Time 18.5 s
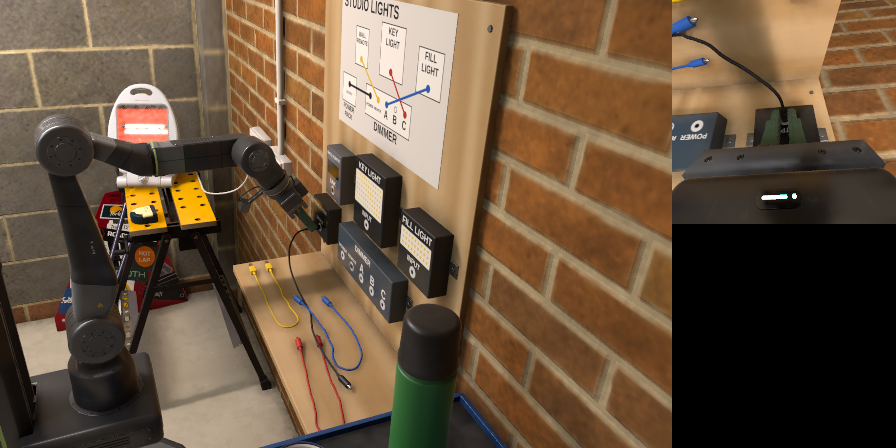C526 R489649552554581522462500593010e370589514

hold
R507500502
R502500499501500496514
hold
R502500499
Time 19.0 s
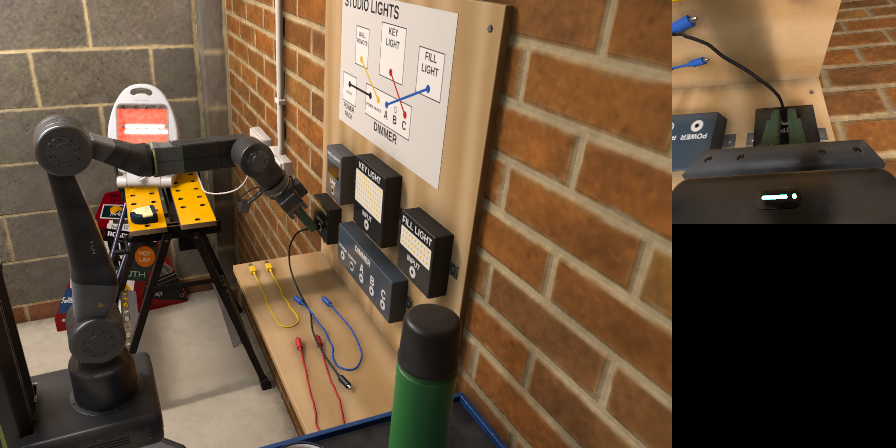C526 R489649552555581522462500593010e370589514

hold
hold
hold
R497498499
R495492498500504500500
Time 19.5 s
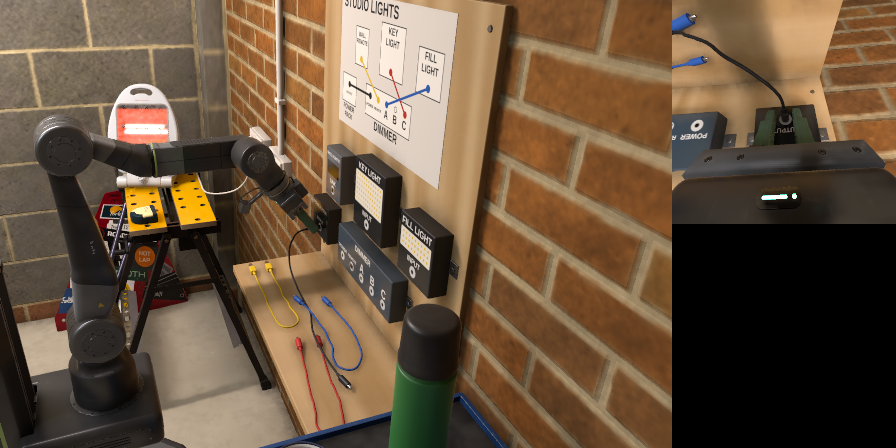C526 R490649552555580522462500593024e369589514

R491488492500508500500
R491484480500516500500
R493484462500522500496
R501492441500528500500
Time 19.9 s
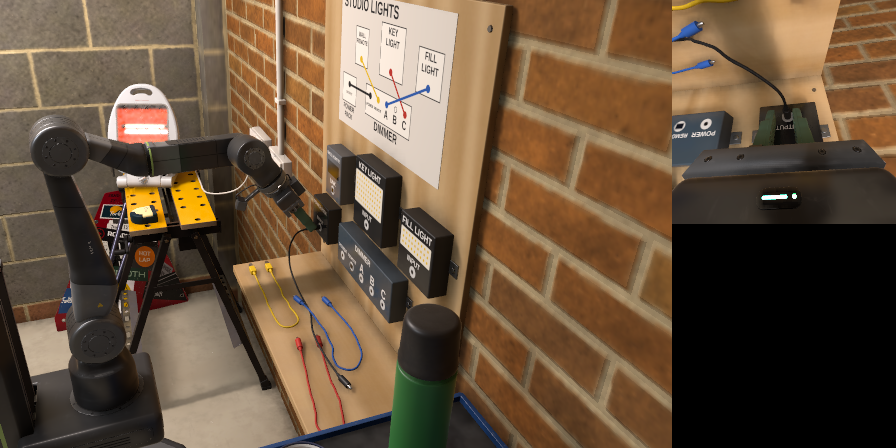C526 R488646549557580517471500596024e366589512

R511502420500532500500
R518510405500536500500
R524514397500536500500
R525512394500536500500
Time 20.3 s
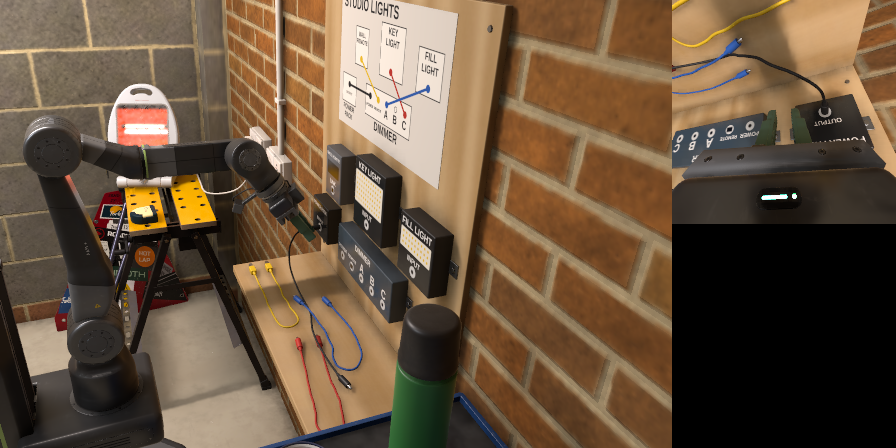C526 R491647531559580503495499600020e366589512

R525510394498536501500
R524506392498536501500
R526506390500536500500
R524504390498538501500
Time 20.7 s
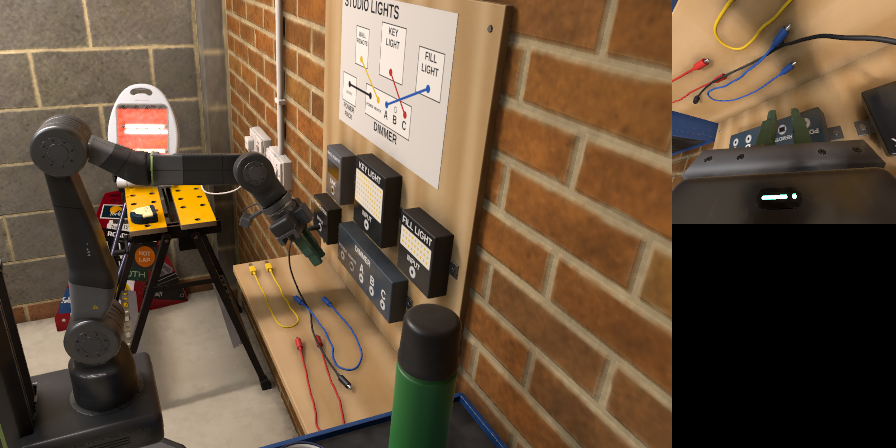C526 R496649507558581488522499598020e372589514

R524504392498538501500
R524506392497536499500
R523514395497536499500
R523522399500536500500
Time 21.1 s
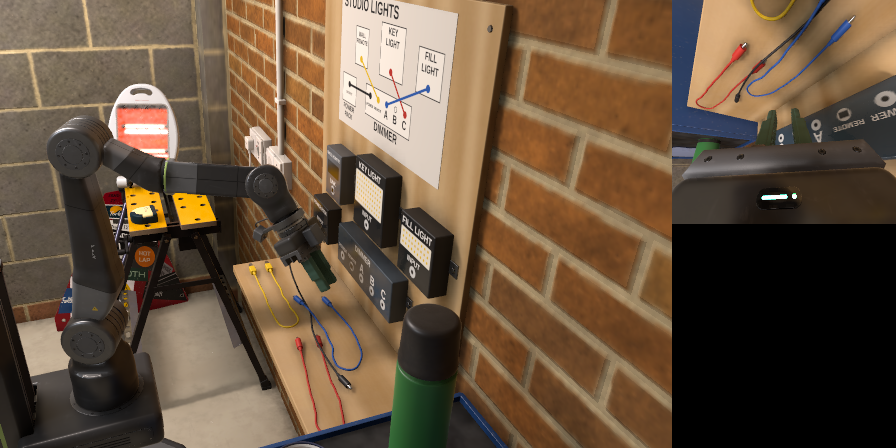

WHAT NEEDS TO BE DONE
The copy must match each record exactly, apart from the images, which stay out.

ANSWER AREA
Time 18.5 s
C526 R489649552554581522462500593010e370589514

hold
R507500502
R502500499501500496514
hold
R502500499
Time 19.0 s
C526 R489649552555581522462500593010e370589514

hold
hold
hold
R497498499
R495492498500504500500
Time 19.5 s
C526 R490649552555580522462500593024e369589514

R491488492500508500500
R491484480500516500500
R493484462500522500496
R501492441500528500500
Time 19.9 s
C526 R488646549557580517471500596024e366589512

R511502420500532500500
R518510405500536500500
R524514397500536500500
R525512394500536500500
Time 20.3 s
C526 R491647531559580503495499600020e366589512

R525510394498536501500
R524506392498536501500
R526506390500536500500
R524504390498538501500
Time 20.7 s
C526 R496649507558581488522499598020e372589514

R524504392498538501500
R524506392497536499500
R523514395497536499500
R523522399500536500500
Time 21.1 s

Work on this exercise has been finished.